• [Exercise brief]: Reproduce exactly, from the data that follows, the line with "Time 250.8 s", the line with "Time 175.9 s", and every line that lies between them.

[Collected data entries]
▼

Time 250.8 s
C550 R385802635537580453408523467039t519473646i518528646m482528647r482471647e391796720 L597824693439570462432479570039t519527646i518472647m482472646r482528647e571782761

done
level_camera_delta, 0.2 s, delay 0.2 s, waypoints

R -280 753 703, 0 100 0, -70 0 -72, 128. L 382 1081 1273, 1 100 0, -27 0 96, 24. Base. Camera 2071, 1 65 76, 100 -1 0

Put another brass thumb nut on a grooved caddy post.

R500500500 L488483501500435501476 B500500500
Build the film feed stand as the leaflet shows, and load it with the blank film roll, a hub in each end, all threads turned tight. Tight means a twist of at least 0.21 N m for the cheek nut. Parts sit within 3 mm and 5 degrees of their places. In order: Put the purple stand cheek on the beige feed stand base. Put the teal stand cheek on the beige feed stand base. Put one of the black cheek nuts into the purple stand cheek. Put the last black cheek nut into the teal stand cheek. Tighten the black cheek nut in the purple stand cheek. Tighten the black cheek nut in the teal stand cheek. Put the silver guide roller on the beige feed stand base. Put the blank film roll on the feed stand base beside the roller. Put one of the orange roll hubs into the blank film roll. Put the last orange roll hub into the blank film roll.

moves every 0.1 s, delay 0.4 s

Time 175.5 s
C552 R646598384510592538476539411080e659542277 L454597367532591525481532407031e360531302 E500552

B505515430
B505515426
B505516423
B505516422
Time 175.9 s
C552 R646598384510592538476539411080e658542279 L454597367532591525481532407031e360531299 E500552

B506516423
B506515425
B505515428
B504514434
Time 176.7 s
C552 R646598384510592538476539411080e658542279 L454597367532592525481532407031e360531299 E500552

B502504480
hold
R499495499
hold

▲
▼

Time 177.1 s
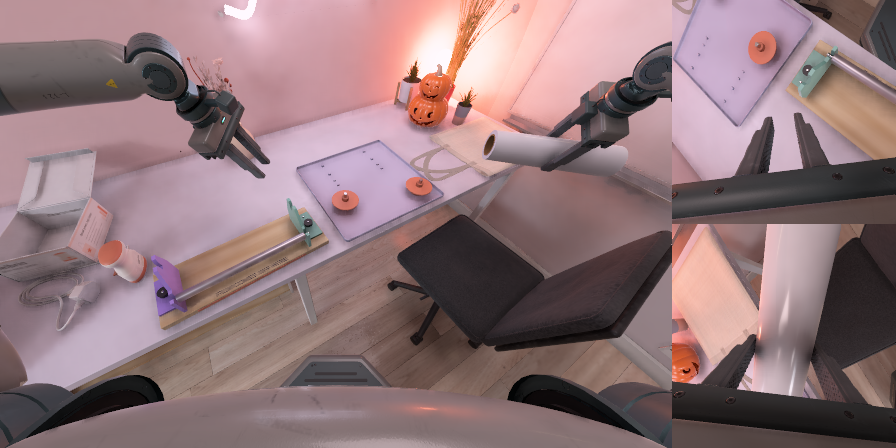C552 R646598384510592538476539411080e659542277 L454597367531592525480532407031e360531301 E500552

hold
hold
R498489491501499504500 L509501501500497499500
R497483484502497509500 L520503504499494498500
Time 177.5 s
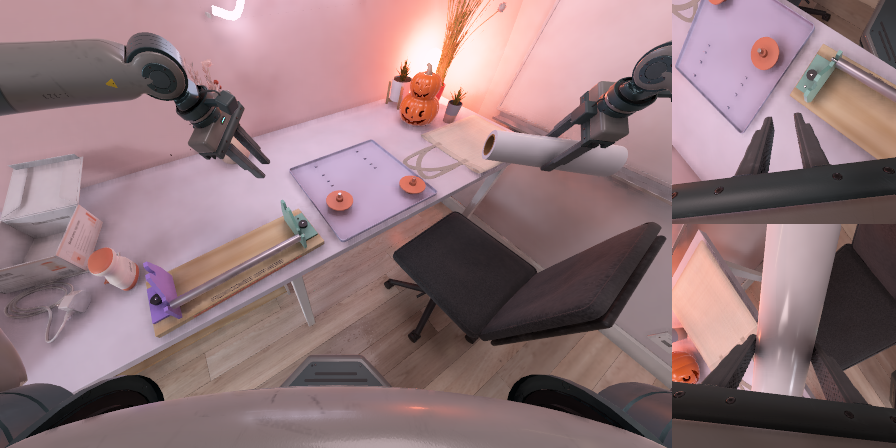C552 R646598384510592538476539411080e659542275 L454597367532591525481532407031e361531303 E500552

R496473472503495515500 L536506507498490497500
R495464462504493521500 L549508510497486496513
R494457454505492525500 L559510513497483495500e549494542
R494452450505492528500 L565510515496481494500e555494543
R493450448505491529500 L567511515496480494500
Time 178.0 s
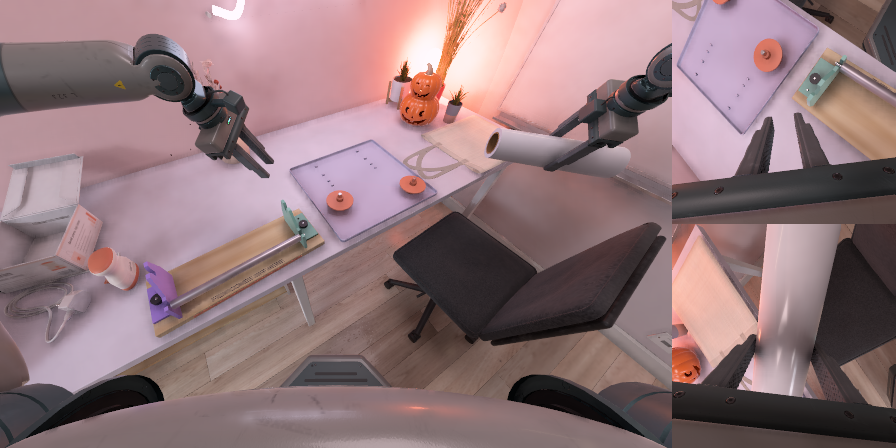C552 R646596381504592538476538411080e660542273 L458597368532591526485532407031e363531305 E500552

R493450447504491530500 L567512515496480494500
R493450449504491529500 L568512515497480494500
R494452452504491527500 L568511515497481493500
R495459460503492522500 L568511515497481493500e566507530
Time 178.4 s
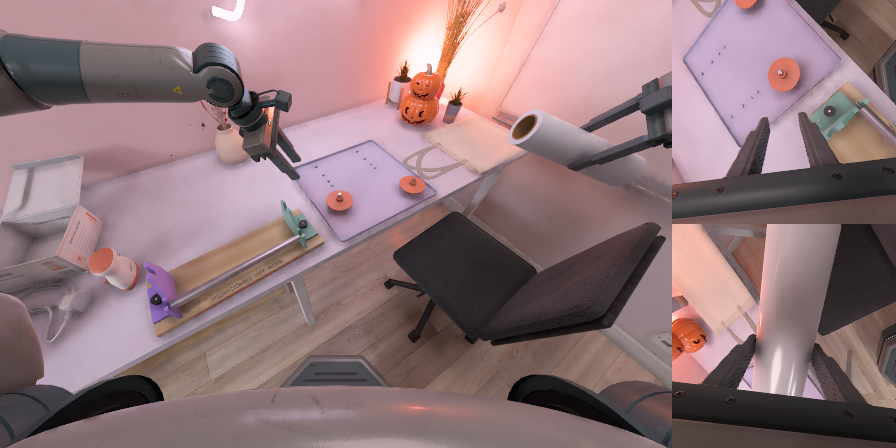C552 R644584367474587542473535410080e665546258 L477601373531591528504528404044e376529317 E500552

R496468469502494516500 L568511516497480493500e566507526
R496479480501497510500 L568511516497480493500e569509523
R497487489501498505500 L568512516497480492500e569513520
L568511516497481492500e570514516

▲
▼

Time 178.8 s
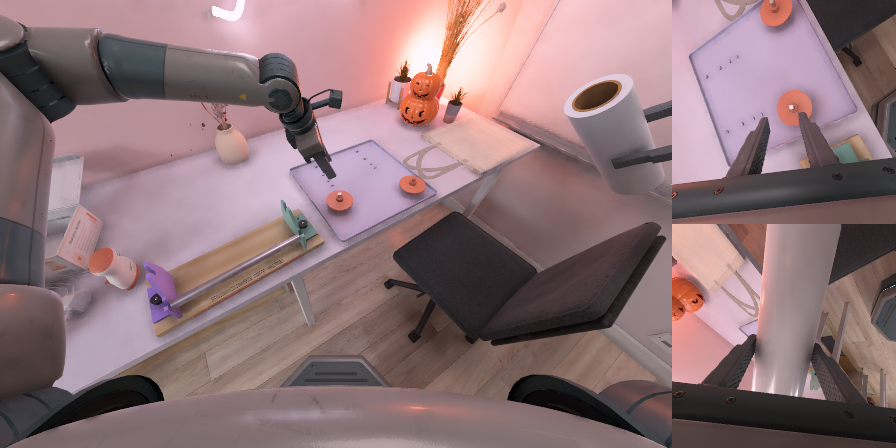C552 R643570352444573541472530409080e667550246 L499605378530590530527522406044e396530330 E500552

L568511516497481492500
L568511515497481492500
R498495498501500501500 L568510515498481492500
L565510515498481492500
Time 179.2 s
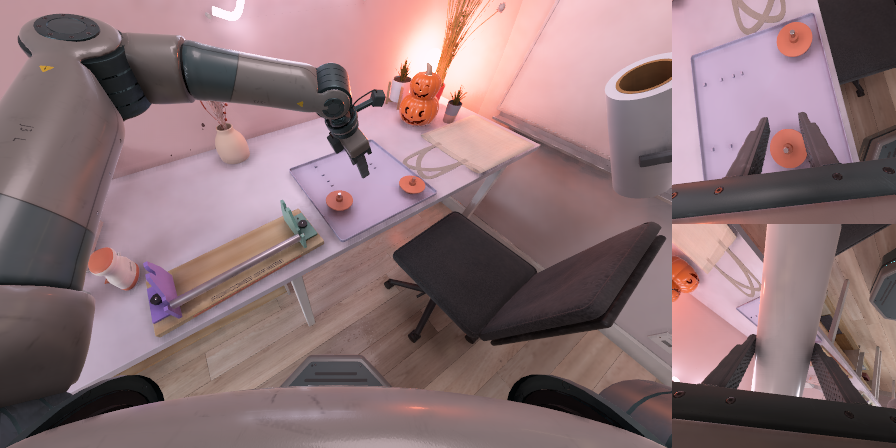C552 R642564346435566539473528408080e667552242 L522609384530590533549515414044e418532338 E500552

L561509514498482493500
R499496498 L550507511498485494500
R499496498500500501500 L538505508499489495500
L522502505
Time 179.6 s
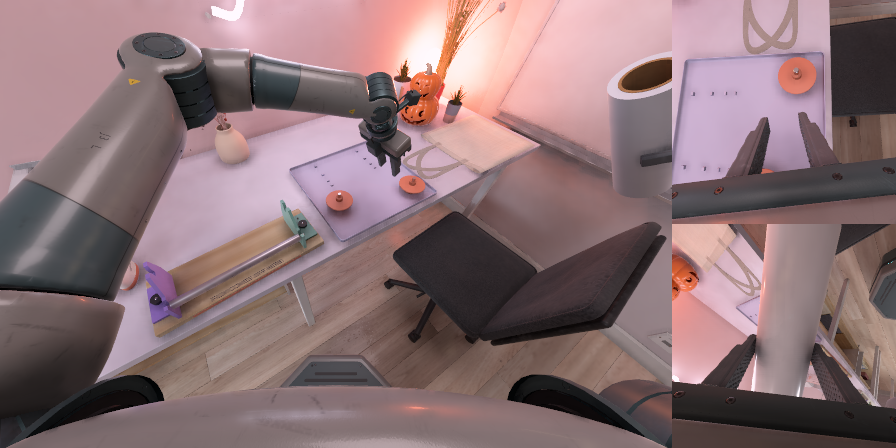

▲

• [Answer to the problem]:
Time 250.8 s
C550 R385802635537580453408523467039t519473646i518528646m482528647r482471647e391796720 L597824693439570462432479570039t519527646i518472647m482472646r482528647e571782761

done
level_camera_delta, 0.2 s, delay 0.2 s, waypoints

R -280 753 703, 0 100 0, -70 0 -72, 128. L 382 1081 1273, 1 100 0, -27 0 96, 24. Base. Camera 2071, 1 65 76, 100 -1 0

Put another brass thumb nut on a grooved caddy post.

R500500500 L488483501500435501476 B500500500
Build the film feed stand as the leaflet shows, and load it with the blank film roll, a hub in each end, all threads turned tight. Tight means a twist of at least 0.21 N m for the cheek nut. Parts sit within 3 mm and 5 degrees of their places. In order: Put the purple stand cheek on the beige feed stand base. Put the teal stand cheek on the beige feed stand base. Put one of the black cheek nuts into the purple stand cheek. Put the last black cheek nut into the teal stand cheek. Tighten the black cheek nut in the purple stand cheek. Tighten the black cheek nut in the teal stand cheek. Put the silver guide roller on the beige feed stand base. Put the blank film roll on the feed stand base beside the roller. Put one of the orange roll hubs into the blank film roll. Put the last orange roll hub into the blank film roll.

moves every 0.1 s, delay 0.4 s

Time 175.5 s
C552 R646598384510592538476539411080e659542277 L454597367532591525481532407031e360531302 E500552

B505515430
B505515426
B505516423
B505516422
Time 175.9 s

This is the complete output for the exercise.